All very enjoyable tasks, but when I tried to switch to writing I found that the words just would not flow. The middle-aged brain can still do each sort of thinking very well, but its flexibility has clearly diminished. It is much tougher than it used to be to switch from one type of work to another, so it seemed most reasonable to give the blog-writing a break.
I also gave the drawing/sketching/photography a break last week, however, as Dave Rudkin and I had scheduled a bit of fieldwork in the Grand Rapids Uplands (several hundred kilometres north of Winnipeg). It was wonderful to spend a few days splitting Ordovician bedrock and examining the surfaces for horseshoe crabs, eurypterids, jellyfish, and whatever other creatures might decide to pop out.
It was chilly the first day with a bitter northeast wind, and the blackflies showed up in swarms when the wind subsided, but the repetitive activity in this peaceful place was very good for the soul. And the site has continued to yield fresh treasures: we came back to Winnipeg with a modest number of slabs of rock, but these contained articulated horseshoe crabs, eurypterids, and a couple of superb jellyfish.
Now I am back to the “real” work world of report writing and administration, so my brain is more than happy to take a break and write a couple of blog posts. As long as they are as simple and undemanding as this one!

Abundant linguloid brachiopods to the left cover a bedding plane surface. The jellyfish on the right is in a mud body that overlies the brachiopod layer.
© Graham Young, 2011
Another great post Graham! Dave looks like a man on a mission… Excellent photography as always… I like the jelly fish : ) Glad that your team had a productive trip.
PL
Is this the field trip I missed? Wish I could have been there with you guys…it looks like you had a wonderful time.

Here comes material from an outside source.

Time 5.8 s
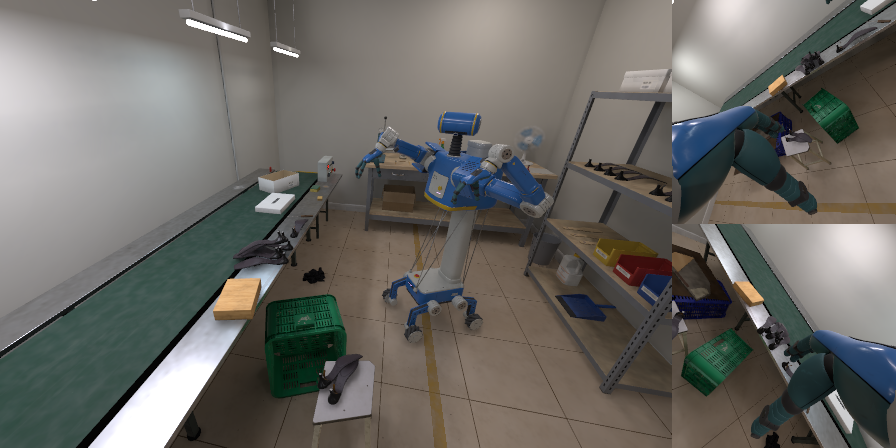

And the blog will always be there, waiting for you, once you’re ready to resume.
Hi Holli, yes, this was the trip. It went very well, but we worked a very long day in the cold on Tuesday, and you would have had to put up with a LOT of complaining and groaning afterward!
How do you know it wouldn’t have been ME doing the groaning and complaining? 😉 Sorry I missed it!
At the time, we did think that you were missing a good opportunity to discover what it is like to spend a very long day crawling around on cold rocks! I suspect that we might have heard a bit of groaning from you, since we were both incredibly grateful that the vehicle had heated seats.
Graham, good to see you back on your blog. I can appreciate your comments on the inflexibility of the middle-aged brain! Back to classes while still trying to finish off the fruit of summer’s research! Groan! Shifting between lectures and data analysis is like shifting gears on a standard car when you’ve forgotten to plug it in on a cold winter’s day and its lubricants are like wet clay!
But great pictures of your recent trip.